Multi Cable Tester

Hello, i am searching for a solution to creating a multi pin (58) cable tester that will be able to detect opens and shorts to other wires. Any analog way that I have found of doing this is for no more than 8 wire testers. So my thought is I could use a Arduino to do this. I am new to Arduino and am unsure of what, if any, Arduinos could do what I need. I would like to either have a lcd display with this to show the problem wires or have LED indicators to do the same.

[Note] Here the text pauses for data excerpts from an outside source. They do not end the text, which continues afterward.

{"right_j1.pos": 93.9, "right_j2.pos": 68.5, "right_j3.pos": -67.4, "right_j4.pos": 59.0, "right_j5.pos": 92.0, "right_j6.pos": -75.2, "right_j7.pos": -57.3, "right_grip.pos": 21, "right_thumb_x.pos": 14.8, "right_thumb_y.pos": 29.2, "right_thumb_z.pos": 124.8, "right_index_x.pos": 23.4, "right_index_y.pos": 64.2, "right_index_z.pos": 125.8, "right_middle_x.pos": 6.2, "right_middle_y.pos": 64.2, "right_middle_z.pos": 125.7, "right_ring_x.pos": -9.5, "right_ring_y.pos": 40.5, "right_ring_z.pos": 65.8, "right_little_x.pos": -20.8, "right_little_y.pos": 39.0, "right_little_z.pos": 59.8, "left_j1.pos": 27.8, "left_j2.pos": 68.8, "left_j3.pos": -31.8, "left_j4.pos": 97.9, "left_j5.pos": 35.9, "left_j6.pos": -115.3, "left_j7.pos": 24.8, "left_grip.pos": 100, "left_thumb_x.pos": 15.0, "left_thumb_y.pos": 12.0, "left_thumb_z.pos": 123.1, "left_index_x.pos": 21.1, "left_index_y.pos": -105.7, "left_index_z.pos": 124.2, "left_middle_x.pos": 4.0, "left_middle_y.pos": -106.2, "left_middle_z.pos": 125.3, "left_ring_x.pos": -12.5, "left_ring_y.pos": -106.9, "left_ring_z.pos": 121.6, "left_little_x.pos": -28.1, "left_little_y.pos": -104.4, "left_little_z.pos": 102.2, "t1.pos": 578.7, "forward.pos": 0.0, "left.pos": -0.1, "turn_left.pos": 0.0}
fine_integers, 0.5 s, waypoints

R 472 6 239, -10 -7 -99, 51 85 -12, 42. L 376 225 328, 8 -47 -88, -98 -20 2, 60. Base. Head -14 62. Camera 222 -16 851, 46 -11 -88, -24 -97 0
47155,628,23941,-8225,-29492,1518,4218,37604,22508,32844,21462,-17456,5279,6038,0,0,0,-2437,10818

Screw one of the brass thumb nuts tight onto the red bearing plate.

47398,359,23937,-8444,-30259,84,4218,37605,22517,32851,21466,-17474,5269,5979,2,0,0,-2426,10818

If anyone has any input I would greatly appreciate some guidance.

Thank you

Pretty simple task in software but it does require some external I/O pin expansion ICs to do in a straight forward manner. You need to build a 58 bit serial in parrallel out output shift register and a 58 bit parrallel in serial out shift register. The cable would plug between the outputs and inputs of the two shift registers. Your software would shift out 58 bits with only one bit set high for each test, and read all 58 input bits and check that only the corresponding bit reads high on the inputs and all others should read low. If the one bit does not read high then there is a open path and if any other bits read high they are shorted to the first bit. Then shift out the next test of 58 bits with only the second bit set high and read the inputs again. Lather, rinse, repeat for all 58 bit positions and your test is complete. Make sense?

Lefty

retrolefty:
The cable would plug between the outputs and inputs of the two shift registers. Your software would shift out 58 bits with only one bit set high for each test, and read all 58 input bits and check that only the corresponding bit reads high on the inputs and all others should read low.

In addition to testing each cable individually, shouldn't you be testing some multiple combination of bits set to guard against cross talk and noise? You don't want to test all 2^59 combinations, but I would think you would want to test some of the combinations.

MichaelMeissner:

retrolefty:
The cable would plug between the outputs and inputs of the two shift registers. Your software would shift out 58 bits with only one bit set high for each test, and read all 58 input bits and check that only the corresponding bit reads high on the inputs and all others should read low.

In addition to testing each cable individually, shouldn't you be testing some multiple combination of bits set to guard against cross talk and noise? You don't want to test all 2^59 combinations, but I would think you would want to test some of the combinations.

Well he only stated a need for detecting good continuity for each conductor and no shorts to any other conductors. Cross talk and noise are going to be inherent with the cable.connector material used and anyway would require AC testing and analysis and not something needing to be tested for a simple pass/fail of the basic wiring connector/conductor after construction or possible damage testing after cable use. I do think you need to test all possible combinations and it will proceed a lot faster then you think, it's a 16 Mhz micro for darn sakes. :wink:

By the way it's one cable with 58 conductors, not 58 cables.

Lefty

Hello Michael Meissner and Lefty,

Would be a great help if you can share program for this.

Thanks in advance

I would use TPIC6C595 as the output shift registers, with 74HC165 as the input shift registers with pullup resistors on their inputs. Pull one line low at a time and make sure only 1 low at a time is received.
Then if there are shorts, only open drain outputs are being pulled low, and not an active high output fighting against active low outputs which will yield inconclusive results.
You will need 8 of each type, a 0.1uF power pin decoupling cap for each device, and a pullup resistor for each pin. Individual resistors are cheap, or a bussed resistor network can be used to save space.

Connect pin 16 to +5V, the rest to 74HC165 inputs.

@CrossRoads, be aware that this thread is 4 years old.